Días más brillantes | martes 29 de julio 2025
(Lectura de la Biblia en tres años: Éxodo 35:30–36:1)
Días más brillantes
Ver serie: Meditaciones
Cuando era más joven y pasaba por una mala racha, mi madre siempre (y digo siempre) me decía: «Mañana vendrán días más brillantes». Yo solía responder poniendo los ojos en blanco, como diciendo: «Sí, claro, mamá».
Quizá tú también estés poniendo los ojos en blanco. Es difícil creer que nos esperan días mejores cuando estamos pasando por dificultades. Algunos habrán perdido su trabajo o, peor aún, a sus seres queridos.

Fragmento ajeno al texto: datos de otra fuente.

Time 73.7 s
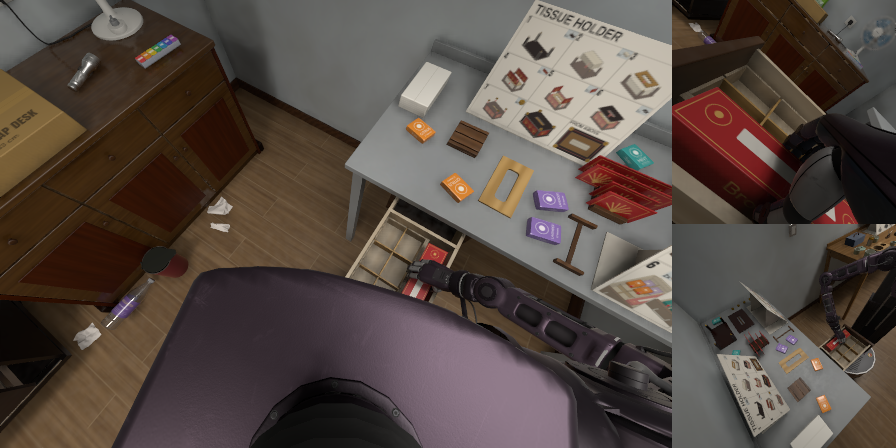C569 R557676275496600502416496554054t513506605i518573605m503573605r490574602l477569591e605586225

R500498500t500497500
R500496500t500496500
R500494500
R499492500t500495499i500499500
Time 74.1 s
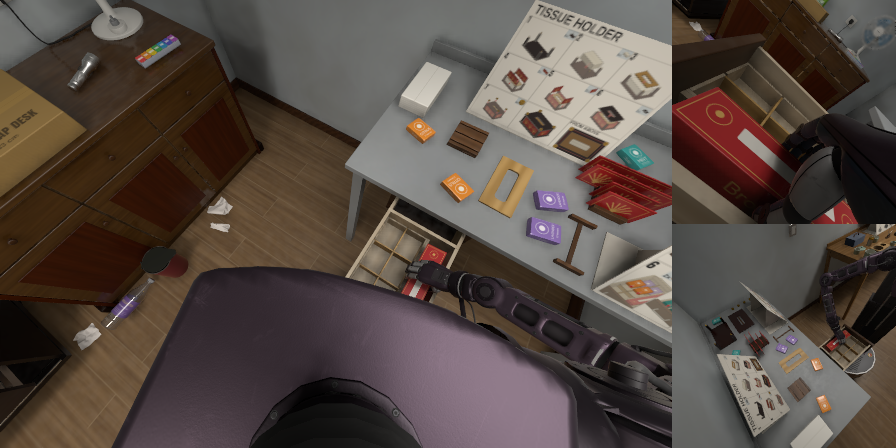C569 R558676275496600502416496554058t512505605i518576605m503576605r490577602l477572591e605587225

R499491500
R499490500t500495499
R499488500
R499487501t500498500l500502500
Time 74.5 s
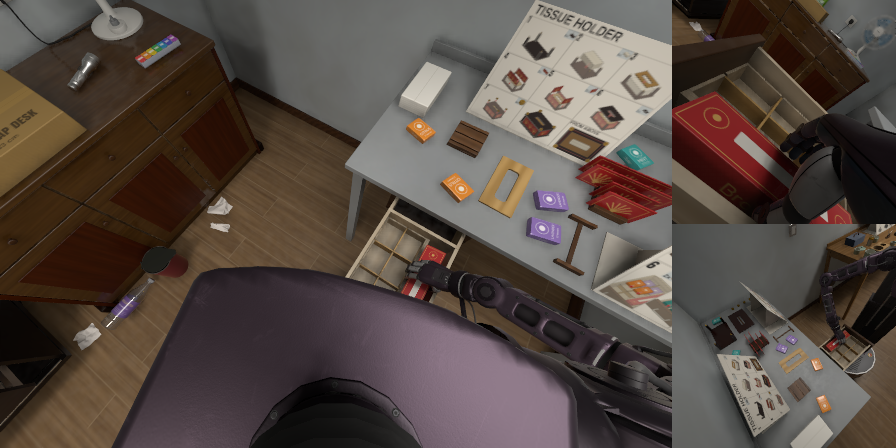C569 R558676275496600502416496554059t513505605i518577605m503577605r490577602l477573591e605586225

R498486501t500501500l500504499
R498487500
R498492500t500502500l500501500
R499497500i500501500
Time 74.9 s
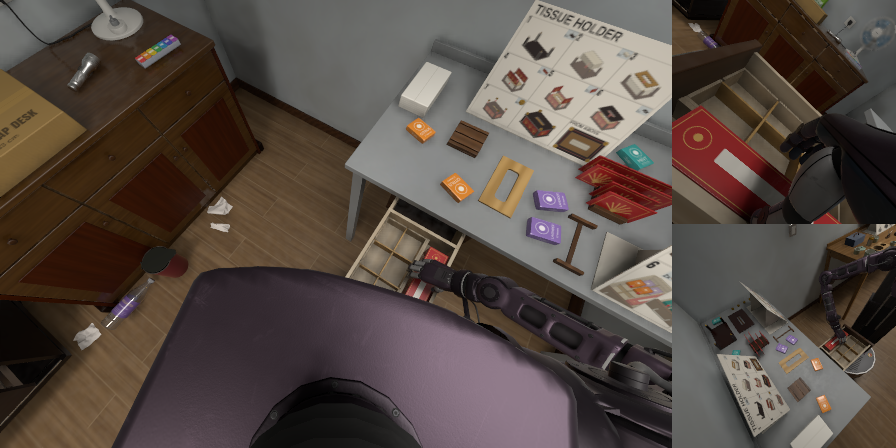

Algunos de ustedes pueden estar experimentando soledad o depresión. Algunos se preguntan si Dios se ha tomado vacaciones.
El eslogan de mi madre no se basaba en ilusiones o en la idea de que el vaso estaba medio lleno. A decir verdad, vivió muchos días oscuros en su propia vida: la pobreza, la Gran Depresión, un matrimonio difícil con un marido que luchaba contra una enfermedad mental. Pero su máxima tenía raíces mucho más profundas. Estaba arraigada en su fe inquebrantable en la promesa de su Salvador de que «ni la muerte, ni la vida, ni los ángeles, ni los principados, ni las potestades, ni lo presente, ni lo por venir, ni lo alto, ni lo profundo, ni ninguna otra cosa creada nos podrá separar del amor que Dios nos ha mostrado en Cristo Jesús nuestro Señor» (Romanos 8:38,39).
Cuando pienso en las palabras de mi madre, ya no pongo los ojos en blanco. En lugar de eso, miro hacia arriba, sabiendo que ella está compartiendo ahora «días más brillantes» con su Salvador y que un día yo también lo haré.
Oración:
Eterno Consolador, tus palabra de salvación son un gran consuelo para nuestros frágiles corazones. Te bendigo y agradezco porque gracias a los méritos de tu unigenito tengo promesas seguras de dicha eterna garantizada por tu propia palabra. en gratitud a tu inmenso amor quiero vivir consagrado a ti en toda piedad e integridad. Concédeme el ser hallado un siervo fiel, por Jesucristo tu Hijo. Amén.